知新流「飛龍剣」と翠月庵「飛刀術」/(手裏剣術)
- 2013/06/10(Mon) -
 すでに失伝してしまった手裏剣術の名流・知新流に、「飛龍剣」という業がある。

 正保年間(1645年~1648年)、大和郡山の士・飯島市兵衛によって開かれた同流の印可伝授書によると「飛龍剣」とは、

「腰刀は抜き離して下へさげ、棟を平手にて持ち添え、つるつると足を運び、間合を見て打ち離すことなり。打ちかかるに振り上げ、打ち出すときには、しばらく刀を引き離して離すことなり。打ちかかる離れの際には、柄を下へ引き下げ離すことなり」(藤田西湖著『図解 手裏剣術』より意訳・引用。以下、同じ)

 という業だという。

 つまり、当庵で言うところの「飛刀術」である。


▲当庵の飛刀術「切先返し」。間合二間から踏み込んで手裏剣に
打った脇差は、畳を­貫通してしまった。


 さらに同伝授書の「飛龍剣」のくだりには、

 「手裏剣に打つ腰刀は、長さ一尺二~三寸より一尺七~八寸、つまり脇差がよろしい。それ以上の長さの打刀や太刀はよくない。板などを的にするときは、跳ね返っての事故に注意すべし」

 とある。

 この技は、「知新流手裏剣目録」では懐剣による打剣などと並んで、「免許之伝也」となっている。
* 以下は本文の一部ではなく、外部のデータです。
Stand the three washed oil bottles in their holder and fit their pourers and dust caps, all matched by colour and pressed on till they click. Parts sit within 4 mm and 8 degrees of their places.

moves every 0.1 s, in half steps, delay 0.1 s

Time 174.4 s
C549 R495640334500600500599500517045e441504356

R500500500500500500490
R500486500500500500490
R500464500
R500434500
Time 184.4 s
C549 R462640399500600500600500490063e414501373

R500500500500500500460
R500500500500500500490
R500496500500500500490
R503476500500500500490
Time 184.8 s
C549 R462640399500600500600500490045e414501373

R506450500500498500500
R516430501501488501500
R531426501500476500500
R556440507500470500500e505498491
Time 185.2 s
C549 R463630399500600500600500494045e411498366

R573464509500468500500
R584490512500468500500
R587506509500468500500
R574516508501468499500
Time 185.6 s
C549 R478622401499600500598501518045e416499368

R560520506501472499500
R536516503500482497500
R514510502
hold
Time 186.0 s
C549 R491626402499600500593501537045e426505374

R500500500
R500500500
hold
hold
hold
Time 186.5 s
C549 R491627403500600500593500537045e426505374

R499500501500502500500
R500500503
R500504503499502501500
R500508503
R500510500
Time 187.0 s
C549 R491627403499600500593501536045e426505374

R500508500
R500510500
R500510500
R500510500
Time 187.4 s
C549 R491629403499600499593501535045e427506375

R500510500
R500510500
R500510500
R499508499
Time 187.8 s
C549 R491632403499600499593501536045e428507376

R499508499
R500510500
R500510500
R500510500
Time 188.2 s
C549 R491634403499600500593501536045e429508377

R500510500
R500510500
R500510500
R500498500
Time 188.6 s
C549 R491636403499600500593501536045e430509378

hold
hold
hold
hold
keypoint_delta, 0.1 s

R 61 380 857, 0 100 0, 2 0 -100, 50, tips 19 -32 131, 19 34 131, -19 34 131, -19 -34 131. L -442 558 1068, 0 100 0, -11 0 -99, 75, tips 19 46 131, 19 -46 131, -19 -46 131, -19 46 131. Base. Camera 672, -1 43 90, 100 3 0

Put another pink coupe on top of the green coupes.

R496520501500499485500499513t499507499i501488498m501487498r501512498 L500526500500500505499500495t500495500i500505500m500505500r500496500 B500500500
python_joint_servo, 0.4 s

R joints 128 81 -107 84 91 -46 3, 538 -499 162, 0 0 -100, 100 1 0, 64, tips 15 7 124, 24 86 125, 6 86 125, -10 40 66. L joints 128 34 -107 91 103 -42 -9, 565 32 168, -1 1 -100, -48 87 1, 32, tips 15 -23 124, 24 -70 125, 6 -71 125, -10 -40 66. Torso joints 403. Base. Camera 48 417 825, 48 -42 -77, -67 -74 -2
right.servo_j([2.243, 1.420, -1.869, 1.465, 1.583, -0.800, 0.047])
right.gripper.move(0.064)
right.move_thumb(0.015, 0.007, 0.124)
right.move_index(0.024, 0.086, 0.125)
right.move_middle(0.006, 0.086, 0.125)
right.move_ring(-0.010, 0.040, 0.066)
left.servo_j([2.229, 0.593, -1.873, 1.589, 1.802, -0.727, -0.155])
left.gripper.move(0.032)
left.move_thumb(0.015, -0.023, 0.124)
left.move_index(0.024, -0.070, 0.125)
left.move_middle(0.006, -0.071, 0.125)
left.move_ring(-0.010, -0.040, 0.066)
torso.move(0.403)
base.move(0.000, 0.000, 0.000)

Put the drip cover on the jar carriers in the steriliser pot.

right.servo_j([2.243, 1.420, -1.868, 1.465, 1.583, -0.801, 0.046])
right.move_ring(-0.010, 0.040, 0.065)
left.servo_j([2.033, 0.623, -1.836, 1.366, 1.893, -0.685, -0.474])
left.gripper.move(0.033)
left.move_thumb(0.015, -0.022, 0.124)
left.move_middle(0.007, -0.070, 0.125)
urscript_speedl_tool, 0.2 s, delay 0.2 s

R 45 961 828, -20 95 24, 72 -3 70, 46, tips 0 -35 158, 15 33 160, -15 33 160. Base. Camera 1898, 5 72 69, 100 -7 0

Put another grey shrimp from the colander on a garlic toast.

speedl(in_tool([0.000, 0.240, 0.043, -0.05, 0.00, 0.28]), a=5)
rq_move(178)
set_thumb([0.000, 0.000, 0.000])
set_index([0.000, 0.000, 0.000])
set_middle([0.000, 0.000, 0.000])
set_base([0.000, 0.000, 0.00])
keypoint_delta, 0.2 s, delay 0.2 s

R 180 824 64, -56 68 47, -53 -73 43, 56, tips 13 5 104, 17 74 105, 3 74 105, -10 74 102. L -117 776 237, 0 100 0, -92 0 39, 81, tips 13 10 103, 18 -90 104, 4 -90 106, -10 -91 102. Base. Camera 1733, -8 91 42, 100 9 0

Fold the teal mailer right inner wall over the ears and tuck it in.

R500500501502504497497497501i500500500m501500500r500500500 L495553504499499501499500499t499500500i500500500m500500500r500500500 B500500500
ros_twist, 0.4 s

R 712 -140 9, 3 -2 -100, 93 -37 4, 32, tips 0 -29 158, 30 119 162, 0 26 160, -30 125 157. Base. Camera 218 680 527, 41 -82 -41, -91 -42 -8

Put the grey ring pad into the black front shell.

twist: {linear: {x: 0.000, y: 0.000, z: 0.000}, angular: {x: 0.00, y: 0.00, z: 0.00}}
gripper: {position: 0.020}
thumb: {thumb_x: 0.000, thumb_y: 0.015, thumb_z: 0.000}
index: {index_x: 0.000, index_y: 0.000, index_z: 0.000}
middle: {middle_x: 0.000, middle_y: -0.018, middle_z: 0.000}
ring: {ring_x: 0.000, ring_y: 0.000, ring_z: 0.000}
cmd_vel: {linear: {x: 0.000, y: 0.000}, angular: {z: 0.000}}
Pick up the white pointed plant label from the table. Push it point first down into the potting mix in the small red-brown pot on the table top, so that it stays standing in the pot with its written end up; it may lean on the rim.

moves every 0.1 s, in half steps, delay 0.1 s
また「心月流手裏剣術目録」にも、「脇差懐剣打之事」として記載されている。


 つまり、現在の手裏剣術諸流では、ほとんど稽古されていないであろう、「脇差を手裏剣に打つ」業だが、往時の手裏剣術諸流では、上級技法ながらも、けして珍しいものではなかったと推察できる。

 とはいえ実際のところ、脇差を的に投げ打つような稽古は、刀身そのものはもちろん、鍔や柄などの拵えに大きなダメージを与えることになるので、往時もそれほど頻繁かつ積極的には、稽古されていなかったのではなかろうか?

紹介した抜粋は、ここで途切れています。